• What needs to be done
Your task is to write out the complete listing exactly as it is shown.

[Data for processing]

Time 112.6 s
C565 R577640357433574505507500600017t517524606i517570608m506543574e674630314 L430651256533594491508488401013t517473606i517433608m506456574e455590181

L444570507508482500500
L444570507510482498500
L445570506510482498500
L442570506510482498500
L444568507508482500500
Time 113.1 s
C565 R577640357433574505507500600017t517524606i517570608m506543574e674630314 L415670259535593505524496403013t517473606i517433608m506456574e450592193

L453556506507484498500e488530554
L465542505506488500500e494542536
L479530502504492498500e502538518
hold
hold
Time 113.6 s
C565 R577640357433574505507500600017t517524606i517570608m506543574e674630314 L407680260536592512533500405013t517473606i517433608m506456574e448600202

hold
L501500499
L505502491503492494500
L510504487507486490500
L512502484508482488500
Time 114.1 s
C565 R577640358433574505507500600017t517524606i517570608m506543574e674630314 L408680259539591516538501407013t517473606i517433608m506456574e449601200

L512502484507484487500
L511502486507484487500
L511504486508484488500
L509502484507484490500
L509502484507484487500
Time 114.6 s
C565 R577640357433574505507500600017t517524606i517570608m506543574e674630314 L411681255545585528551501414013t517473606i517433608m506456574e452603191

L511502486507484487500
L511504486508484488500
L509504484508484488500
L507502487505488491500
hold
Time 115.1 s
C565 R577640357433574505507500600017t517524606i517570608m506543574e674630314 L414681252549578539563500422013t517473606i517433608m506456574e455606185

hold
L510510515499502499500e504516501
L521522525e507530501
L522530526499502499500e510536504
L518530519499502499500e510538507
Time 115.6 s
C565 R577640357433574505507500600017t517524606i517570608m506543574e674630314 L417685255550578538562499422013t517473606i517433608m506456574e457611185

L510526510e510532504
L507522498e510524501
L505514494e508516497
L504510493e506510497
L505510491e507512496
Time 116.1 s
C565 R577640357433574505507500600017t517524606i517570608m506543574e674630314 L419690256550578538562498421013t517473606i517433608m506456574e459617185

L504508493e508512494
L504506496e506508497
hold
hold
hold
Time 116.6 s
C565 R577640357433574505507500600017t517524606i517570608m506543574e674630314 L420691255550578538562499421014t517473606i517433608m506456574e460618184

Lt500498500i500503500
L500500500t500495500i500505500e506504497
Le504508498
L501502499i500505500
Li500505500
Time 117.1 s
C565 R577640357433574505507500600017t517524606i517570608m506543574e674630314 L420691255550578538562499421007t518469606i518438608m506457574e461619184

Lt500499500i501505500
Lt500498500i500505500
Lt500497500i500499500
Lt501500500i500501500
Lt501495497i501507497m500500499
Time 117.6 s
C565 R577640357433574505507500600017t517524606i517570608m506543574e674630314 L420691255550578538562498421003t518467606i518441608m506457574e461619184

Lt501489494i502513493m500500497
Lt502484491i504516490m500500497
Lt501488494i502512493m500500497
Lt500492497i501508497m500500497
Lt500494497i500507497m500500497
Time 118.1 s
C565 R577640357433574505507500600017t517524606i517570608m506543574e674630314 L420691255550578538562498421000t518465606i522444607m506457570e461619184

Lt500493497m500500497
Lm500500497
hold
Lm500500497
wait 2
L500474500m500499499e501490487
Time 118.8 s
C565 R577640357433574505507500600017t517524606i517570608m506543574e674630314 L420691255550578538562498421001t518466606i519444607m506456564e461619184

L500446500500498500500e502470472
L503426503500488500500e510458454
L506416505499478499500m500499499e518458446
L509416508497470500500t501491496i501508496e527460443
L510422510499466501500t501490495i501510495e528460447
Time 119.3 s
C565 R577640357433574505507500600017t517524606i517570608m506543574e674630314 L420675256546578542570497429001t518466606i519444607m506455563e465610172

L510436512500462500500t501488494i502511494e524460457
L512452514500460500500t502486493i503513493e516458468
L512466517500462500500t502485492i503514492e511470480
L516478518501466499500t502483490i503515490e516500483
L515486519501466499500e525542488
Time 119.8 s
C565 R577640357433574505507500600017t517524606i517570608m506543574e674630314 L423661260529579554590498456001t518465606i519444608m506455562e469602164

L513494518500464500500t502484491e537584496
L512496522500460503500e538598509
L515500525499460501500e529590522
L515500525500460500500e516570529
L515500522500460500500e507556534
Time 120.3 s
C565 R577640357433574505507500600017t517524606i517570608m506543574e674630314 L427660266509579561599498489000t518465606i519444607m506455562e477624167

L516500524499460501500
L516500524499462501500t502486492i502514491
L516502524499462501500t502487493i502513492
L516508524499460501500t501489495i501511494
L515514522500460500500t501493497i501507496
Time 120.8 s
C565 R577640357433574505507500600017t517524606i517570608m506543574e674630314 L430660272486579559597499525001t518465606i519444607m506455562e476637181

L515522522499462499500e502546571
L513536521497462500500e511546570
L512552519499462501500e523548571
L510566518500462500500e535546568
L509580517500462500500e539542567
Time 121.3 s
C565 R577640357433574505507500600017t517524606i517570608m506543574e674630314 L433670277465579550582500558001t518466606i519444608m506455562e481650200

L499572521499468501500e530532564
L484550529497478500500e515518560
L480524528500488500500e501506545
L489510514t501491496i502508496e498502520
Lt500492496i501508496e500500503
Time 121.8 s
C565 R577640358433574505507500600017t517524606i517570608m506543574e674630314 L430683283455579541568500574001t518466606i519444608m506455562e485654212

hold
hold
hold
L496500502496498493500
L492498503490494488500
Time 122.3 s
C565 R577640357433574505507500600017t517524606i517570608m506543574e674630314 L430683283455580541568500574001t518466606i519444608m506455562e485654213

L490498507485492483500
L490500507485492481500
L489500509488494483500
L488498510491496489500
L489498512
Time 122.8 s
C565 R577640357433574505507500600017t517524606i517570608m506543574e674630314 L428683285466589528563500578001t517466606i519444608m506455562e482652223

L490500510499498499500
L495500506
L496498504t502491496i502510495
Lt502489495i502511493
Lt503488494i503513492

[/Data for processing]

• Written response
Time 112.6 s
C565 R577640357433574505507500600017t517524606i517570608m506543574e674630314 L430651256533594491508488401013t517473606i517433608m506456574e455590181

L444570507508482500500
L444570507510482498500
L445570506510482498500
L442570506510482498500
L444568507508482500500
Time 113.1 s
C565 R577640357433574505507500600017t517524606i517570608m506543574e674630314 L415670259535593505524496403013t517473606i517433608m506456574e450592193

L453556506507484498500e488530554
L465542505506488500500e494542536
L479530502504492498500e502538518
hold
hold
Time 113.6 s
C565 R577640357433574505507500600017t517524606i517570608m506543574e674630314 L407680260536592512533500405013t517473606i517433608m506456574e448600202

hold
L501500499
L505502491503492494500
L510504487507486490500
L512502484508482488500
Time 114.1 s
C565 R577640358433574505507500600017t517524606i517570608m506543574e674630314 L408680259539591516538501407013t517473606i517433608m506456574e449601200

L512502484507484487500
L511502486507484487500
L511504486508484488500
L509502484507484490500
L509502484507484487500
Time 114.6 s
C565 R577640357433574505507500600017t517524606i517570608m506543574e674630314 L411681255545585528551501414013t517473606i517433608m506456574e452603191

L511502486507484487500
L511504486508484488500
L509504484508484488500
L507502487505488491500
hold
Time 115.1 s
C565 R577640357433574505507500600017t517524606i517570608m506543574e674630314 L414681252549578539563500422013t517473606i517433608m506456574e455606185

hold
L510510515499502499500e504516501
L521522525e507530501
L522530526499502499500e510536504
L518530519499502499500e510538507
Time 115.6 s
C565 R577640357433574505507500600017t517524606i517570608m506543574e674630314 L417685255550578538562499422013t517473606i517433608m506456574e457611185

L510526510e510532504
L507522498e510524501
L505514494e508516497
L504510493e506510497
L505510491e507512496
Time 116.1 s
C565 R577640357433574505507500600017t517524606i517570608m506543574e674630314 L419690256550578538562498421013t517473606i517433608m506456574e459617185

L504508493e508512494
L504506496e506508497
hold
hold
hold
Time 116.6 s
C565 R577640357433574505507500600017t517524606i517570608m506543574e674630314 L420691255550578538562499421014t517473606i517433608m506456574e460618184

Lt500498500i500503500
L500500500t500495500i500505500e506504497
Le504508498
L501502499i500505500
Li500505500
Time 117.1 s
C565 R577640357433574505507500600017t517524606i517570608m506543574e674630314 L420691255550578538562499421007t518469606i518438608m506457574e461619184

Lt500499500i501505500
Lt500498500i500505500
Lt500497500i500499500
Lt501500500i500501500
Lt501495497i501507497m500500499
Time 117.6 s
C565 R577640357433574505507500600017t517524606i517570608m506543574e674630314 L420691255550578538562498421003t518467606i518441608m506457574e461619184

Lt501489494i502513493m500500497
Lt502484491i504516490m500500497
Lt501488494i502512493m500500497
Lt500492497i501508497m500500497
Lt500494497i500507497m500500497
Time 118.1 s
C565 R577640357433574505507500600017t517524606i517570608m506543574e674630314 L420691255550578538562498421000t518465606i522444607m506457570e461619184

Lt500493497m500500497
Lm500500497
hold
Lm500500497
wait 2
L500474500m500499499e501490487
Time 118.8 s
C565 R577640357433574505507500600017t517524606i517570608m506543574e674630314 L420691255550578538562498421001t518466606i519444607m506456564e461619184

L500446500500498500500e502470472
L503426503500488500500e510458454
L506416505499478499500m500499499e518458446
L509416508497470500500t501491496i501508496e527460443
L510422510499466501500t501490495i501510495e528460447
Time 119.3 s
C565 R577640357433574505507500600017t517524606i517570608m506543574e674630314 L420675256546578542570497429001t518466606i519444607m506455563e465610172

L510436512500462500500t501488494i502511494e524460457
L512452514500460500500t502486493i503513493e516458468
L512466517500462500500t502485492i503514492e511470480
L516478518501466499500t502483490i503515490e516500483
L515486519501466499500e525542488
Time 119.8 s
C565 R577640357433574505507500600017t517524606i517570608m506543574e674630314 L423661260529579554590498456001t518465606i519444608m506455562e469602164

L513494518500464500500t502484491e537584496
L512496522500460503500e538598509
L515500525499460501500e529590522
L515500525500460500500e516570529
L515500522500460500500e507556534
Time 120.3 s
C565 R577640357433574505507500600017t517524606i517570608m506543574e674630314 L427660266509579561599498489000t518465606i519444607m506455562e477624167

L516500524499460501500
L516500524499462501500t502486492i502514491
L516502524499462501500t502487493i502513492
L516508524499460501500t501489495i501511494
L515514522500460500500t501493497i501507496
Time 120.8 s
C565 R577640357433574505507500600017t517524606i517570608m506543574e674630314 L430660272486579559597499525001t518465606i519444607m506455562e476637181

L515522522499462499500e502546571
L513536521497462500500e511546570
L512552519499462501500e523548571
L510566518500462500500e535546568
L509580517500462500500e539542567
Time 121.3 s
C565 R577640357433574505507500600017t517524606i517570608m506543574e674630314 L433670277465579550582500558001t518466606i519444608m506455562e481650200

L499572521499468501500e530532564
L484550529497478500500e515518560
L480524528500488500500e501506545
L489510514t501491496i502508496e498502520
Lt500492496i501508496e500500503
Time 121.8 s
C565 R577640358433574505507500600017t517524606i517570608m506543574e674630314 L430683283455579541568500574001t518466606i519444608m506455562e485654212

hold
hold
hold
L496500502496498493500
L492498503490494488500
Time 122.3 s
C565 R577640357433574505507500600017t517524606i517570608m506543574e674630314 L430683283455580541568500574001t518466606i519444608m506455562e485654213

L490498507485492483500
L490500507485492481500
L489500509488494483500
L488498510491496489500
L489498512
Time 122.8 s
C565 R577640357433574505507500600017t517524606i517570608m506543574e674630314 L428683285466589528563500578001t517466606i519444608m506455562e482652223

L490500510499498499500
L495500506
L496498504t502491496i502510495
Lt502489495i502511493
Lt503488494i503513492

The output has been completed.